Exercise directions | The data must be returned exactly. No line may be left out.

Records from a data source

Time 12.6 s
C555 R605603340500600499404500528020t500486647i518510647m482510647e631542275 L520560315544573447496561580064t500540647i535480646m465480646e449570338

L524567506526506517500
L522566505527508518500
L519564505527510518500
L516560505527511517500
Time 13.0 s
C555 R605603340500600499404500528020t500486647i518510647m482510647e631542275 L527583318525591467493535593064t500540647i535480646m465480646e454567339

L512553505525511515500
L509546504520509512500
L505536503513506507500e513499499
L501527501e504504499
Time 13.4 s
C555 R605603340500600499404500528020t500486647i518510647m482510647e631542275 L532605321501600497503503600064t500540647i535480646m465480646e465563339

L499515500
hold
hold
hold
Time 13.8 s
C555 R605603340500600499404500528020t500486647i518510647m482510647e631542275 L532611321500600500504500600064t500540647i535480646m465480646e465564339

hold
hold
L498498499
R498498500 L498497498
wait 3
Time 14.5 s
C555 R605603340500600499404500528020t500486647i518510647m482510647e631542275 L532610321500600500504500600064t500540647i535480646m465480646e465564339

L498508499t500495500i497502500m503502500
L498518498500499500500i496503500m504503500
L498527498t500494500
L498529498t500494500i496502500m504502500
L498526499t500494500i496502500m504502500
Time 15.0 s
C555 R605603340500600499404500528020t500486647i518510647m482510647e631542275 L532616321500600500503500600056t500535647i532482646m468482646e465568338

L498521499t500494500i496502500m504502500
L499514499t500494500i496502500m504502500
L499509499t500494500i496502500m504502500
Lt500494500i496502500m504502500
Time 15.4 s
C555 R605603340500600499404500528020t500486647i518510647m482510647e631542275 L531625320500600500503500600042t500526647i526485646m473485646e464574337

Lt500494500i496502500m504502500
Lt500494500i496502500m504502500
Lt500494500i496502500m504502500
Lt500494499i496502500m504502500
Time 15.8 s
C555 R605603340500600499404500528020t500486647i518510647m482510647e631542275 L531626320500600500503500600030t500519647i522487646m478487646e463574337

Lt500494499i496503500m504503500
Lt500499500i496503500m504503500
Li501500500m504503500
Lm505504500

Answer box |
Time 12.6 s
C555 R605603340500600499404500528020t500486647i518510647m482510647e631542275 L520560315544573447496561580064t500540647i535480646m465480646e449570338

L524567506526506517500
L522566505527508518500
L519564505527510518500
L516560505527511517500
Time 13.0 s
C555 R605603340500600499404500528020t500486647i518510647m482510647e631542275 L527583318525591467493535593064t500540647i535480646m465480646e454567339

L512553505525511515500
L509546504520509512500
L505536503513506507500e513499499
L501527501e504504499
Time 13.4 s
C555 R605603340500600499404500528020t500486647i518510647m482510647e631542275 L532605321501600497503503600064t500540647i535480646m465480646e465563339

L499515500
hold
hold
hold
Time 13.8 s
C555 R605603340500600499404500528020t500486647i518510647m482510647e631542275 L532611321500600500504500600064t500540647i535480646m465480646e465564339

hold
hold
L498498499
R498498500 L498497498
wait 3
Time 14.5 s
C555 R605603340500600499404500528020t500486647i518510647m482510647e631542275 L532610321500600500504500600064t500540647i535480646m465480646e465564339

L498508499t500495500i497502500m503502500
L498518498500499500500i496503500m504503500
L498527498t500494500
L498529498t500494500i496502500m504502500
L498526499t500494500i496502500m504502500
Time 15.0 s
C555 R605603340500600499404500528020t500486647i518510647m482510647e631542275 L532616321500600500503500600056t500535647i532482646m468482646e465568338

L498521499t500494500i496502500m504502500
L499514499t500494500i496502500m504502500
L499509499t500494500i496502500m504502500
Lt500494500i496502500m504502500
Time 15.4 s
C555 R605603340500600499404500528020t500486647i518510647m482510647e631542275 L531625320500600500503500600042t500526647i526485646m473485646e464574337

Lt500494500i496502500m504502500
Lt500494500i496502500m504502500
Lt500494500i496502500m504502500
Lt500494499i496502500m504502500
Time 15.8 s
C555 R605603340500600499404500528020t500486647i518510647m482510647e631542275 L531626320500600500503500600030t500519647i522487646m478487646e463574337

Lt500494499i496503500m504503500
Lt500499500i496503500m504503500
Li501500500m504503500
Lm505504500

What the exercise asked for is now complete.